Logging configuration module for the imputation package.

This module provides proper logging setup following Python best practices, allowing users to configure logging behavior without affecting the global logging state.

imputation.logging_config.setup_logging(level='INFO', log_dir=None, console=True, file_logging=True, format_string=None, console_level=None, file_level=None, max_bytes=5242880, backup_count=5)[source]

Configure logging for the imputation package.

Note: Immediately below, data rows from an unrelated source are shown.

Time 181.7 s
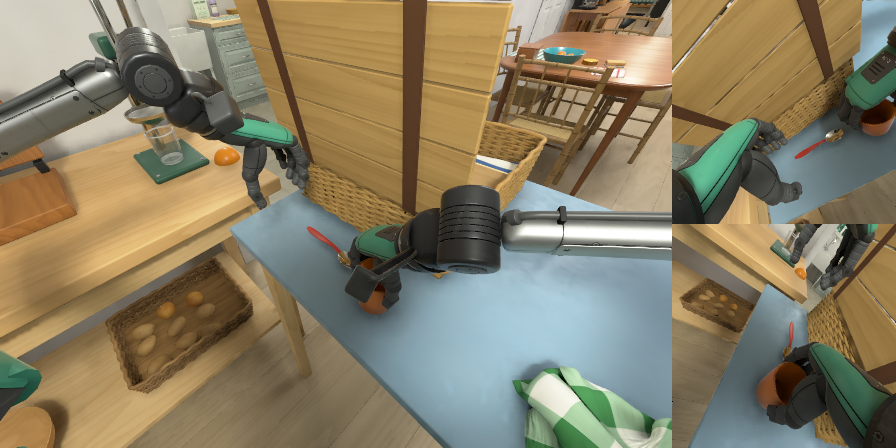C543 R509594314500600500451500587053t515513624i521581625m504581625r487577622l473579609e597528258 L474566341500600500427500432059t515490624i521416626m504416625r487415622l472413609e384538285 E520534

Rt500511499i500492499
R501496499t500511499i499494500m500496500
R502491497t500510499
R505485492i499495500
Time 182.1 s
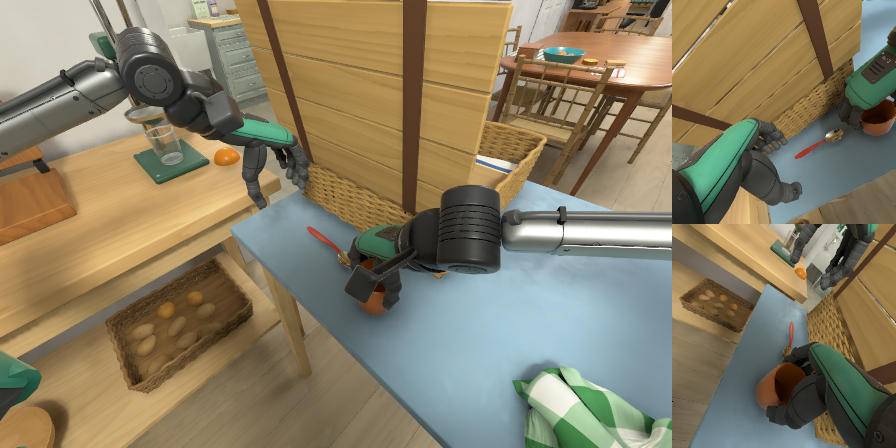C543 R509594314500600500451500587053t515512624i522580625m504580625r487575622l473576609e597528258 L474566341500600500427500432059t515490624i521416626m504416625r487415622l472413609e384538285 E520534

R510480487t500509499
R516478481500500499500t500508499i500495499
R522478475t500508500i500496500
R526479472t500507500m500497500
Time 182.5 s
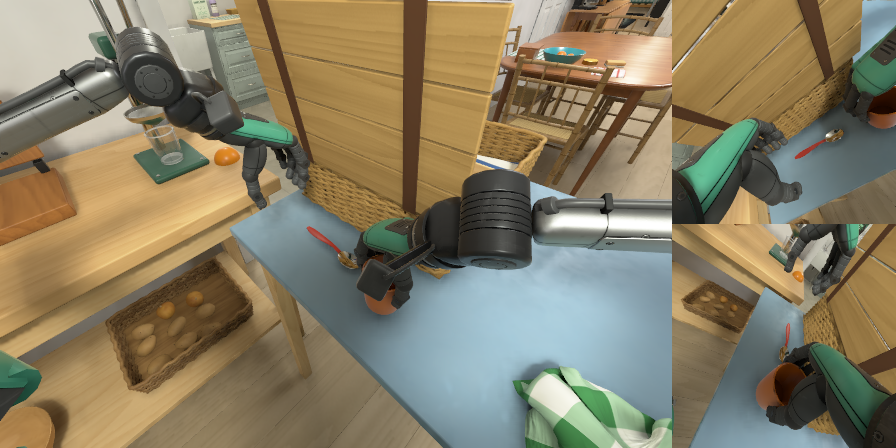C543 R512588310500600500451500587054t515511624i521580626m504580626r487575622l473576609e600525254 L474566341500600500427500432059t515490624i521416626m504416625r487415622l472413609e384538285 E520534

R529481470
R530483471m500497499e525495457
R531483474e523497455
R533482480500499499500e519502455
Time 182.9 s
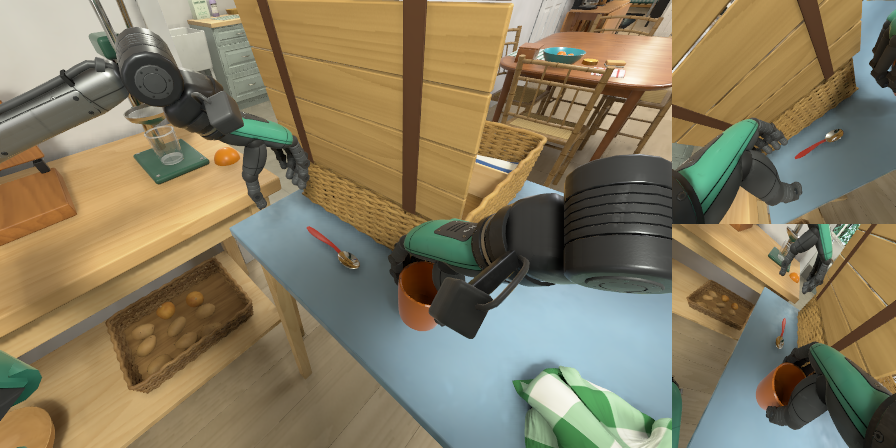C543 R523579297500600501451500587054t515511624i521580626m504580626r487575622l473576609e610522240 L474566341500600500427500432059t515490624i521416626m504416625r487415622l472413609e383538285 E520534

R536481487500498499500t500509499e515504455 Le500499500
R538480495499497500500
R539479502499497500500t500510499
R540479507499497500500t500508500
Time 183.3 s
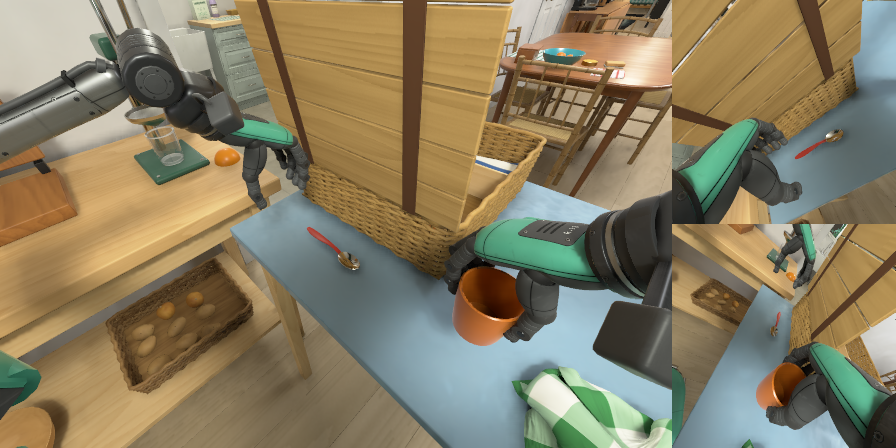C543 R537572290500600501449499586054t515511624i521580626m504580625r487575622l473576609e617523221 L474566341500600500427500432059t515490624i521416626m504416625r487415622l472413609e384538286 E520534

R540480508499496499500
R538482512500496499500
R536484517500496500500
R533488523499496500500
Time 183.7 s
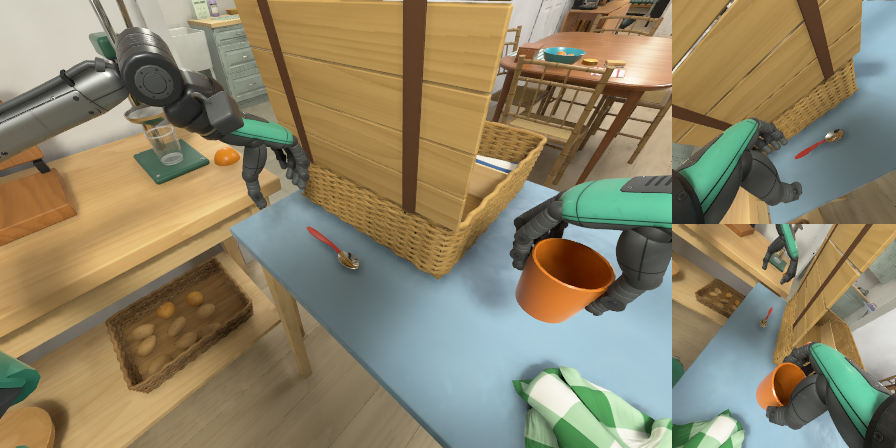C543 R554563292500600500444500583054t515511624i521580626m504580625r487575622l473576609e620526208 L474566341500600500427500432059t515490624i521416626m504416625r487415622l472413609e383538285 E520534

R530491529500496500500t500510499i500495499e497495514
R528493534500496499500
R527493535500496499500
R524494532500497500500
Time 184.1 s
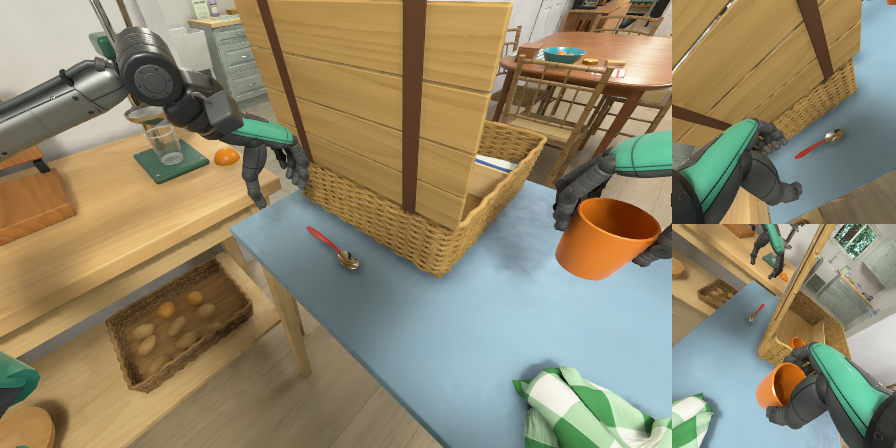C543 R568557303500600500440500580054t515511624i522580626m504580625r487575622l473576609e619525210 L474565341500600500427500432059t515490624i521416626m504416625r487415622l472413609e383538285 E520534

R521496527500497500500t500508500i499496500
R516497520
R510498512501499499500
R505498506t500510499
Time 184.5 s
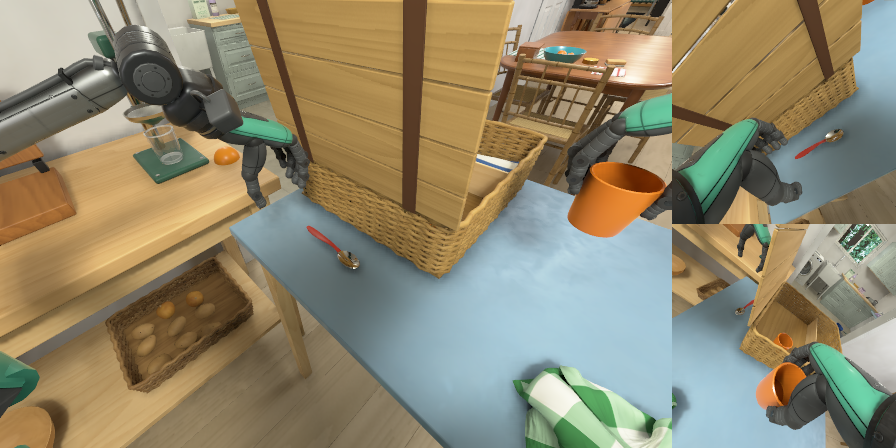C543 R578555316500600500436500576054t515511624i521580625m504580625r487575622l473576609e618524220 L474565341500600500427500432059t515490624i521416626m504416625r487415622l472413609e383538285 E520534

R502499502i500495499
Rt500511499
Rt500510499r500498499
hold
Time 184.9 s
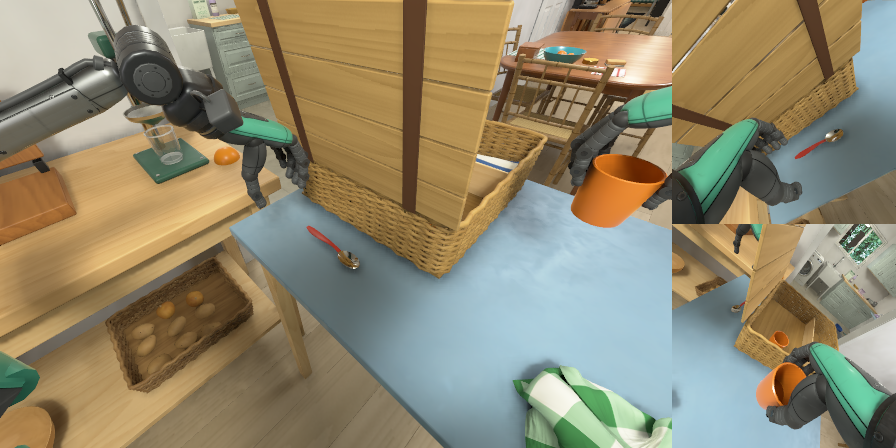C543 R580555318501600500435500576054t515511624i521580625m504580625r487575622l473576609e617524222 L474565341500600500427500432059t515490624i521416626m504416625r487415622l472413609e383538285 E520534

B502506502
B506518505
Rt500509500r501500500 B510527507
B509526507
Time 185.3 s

This function sets up a package-specific logger without affecting the root logger or other packages. It’s safe to call multiple times.

Parameters:

level (str or int, default="INFO") – Base logging level for the package (‘DEBUG’, ‘INFO’, ‘WARNING’, ‘ERROR’) or logging level constant (e.g., logging.DEBUG)
log_dir (str, optional) – Directory for log files. If None, uses ‘./logs’
console (bool, default=True) – Whether to enable console logging
file_logging (bool, default=True) – Whether to enable file logging
format_string (str, optional) – Custom format string for log messages. If None, uses default format
console_level (str or int, optional) – Logging level for console handler. If None, uses ‘INFO’
file_level (str or int, optional) – Logging level for file handler. If None, uses ‘DEBUG’
max_bytes (int, default=5MB) – Maximum size of log file before rotation
backup_count (int, default=5) – Number of backup log files to keep

Returns:

The configured package logger

Return type:

logging.Logger

Examples

Basic usage: >>> import imputation >>> logger = imputation.setup_logging()

Custom configuration: >>> logger = imputation.setup_logging( … level=’DEBUG’, … log_dir=’my_logs’, … console_level=’WARNING’ … )

Disable file logging: >>> logger = imputation.setup_logging(file_logging=False)

imputation.logging_config.get_logger(name)[source]

Get a logger for a specific module within the imputation package.

This function returns a child logger of the main package logger, ensuring proper hierarchy and inheritance of configuration.

Parameters:: name (str) – Module name, typically __name__ or a descriptive string
Returns:: A logger instance for the specified module
Return type:: logging.Logger

Examples

In a module file: >>> from imputation.logging_config import get_logger >>> logger = get_logger(__name__) >>> logger.info(“This is a log message”)

For simulation scripts: >>> logger = get_logger(‘imputation.simulation.fdgs’)

imputation.logging_config.disable_logging()[source]

Disable logging for the imputation package.

This is useful for testing or when logging output is not desired.

imputation.logging_config.reset_logging()[source]

Reset logging configuration to default state.

This removes all handlers and sets the logger back to default configuration with only a NullHandler.

Validation Functions

imputation.validators.check_n_imputations(n_imputations)[source]

Check if the number of imputations is valid and provide a warning if it’s high.

Parameters:: n_imputations (int) – Number of imputations to perform
Raises:: ValueError – If n_imputations is not a positive integer

imputation.validators.check_maxit(maxit)[source]

Check if the maximum iterations parameter is valid and provide a warning if it’s high.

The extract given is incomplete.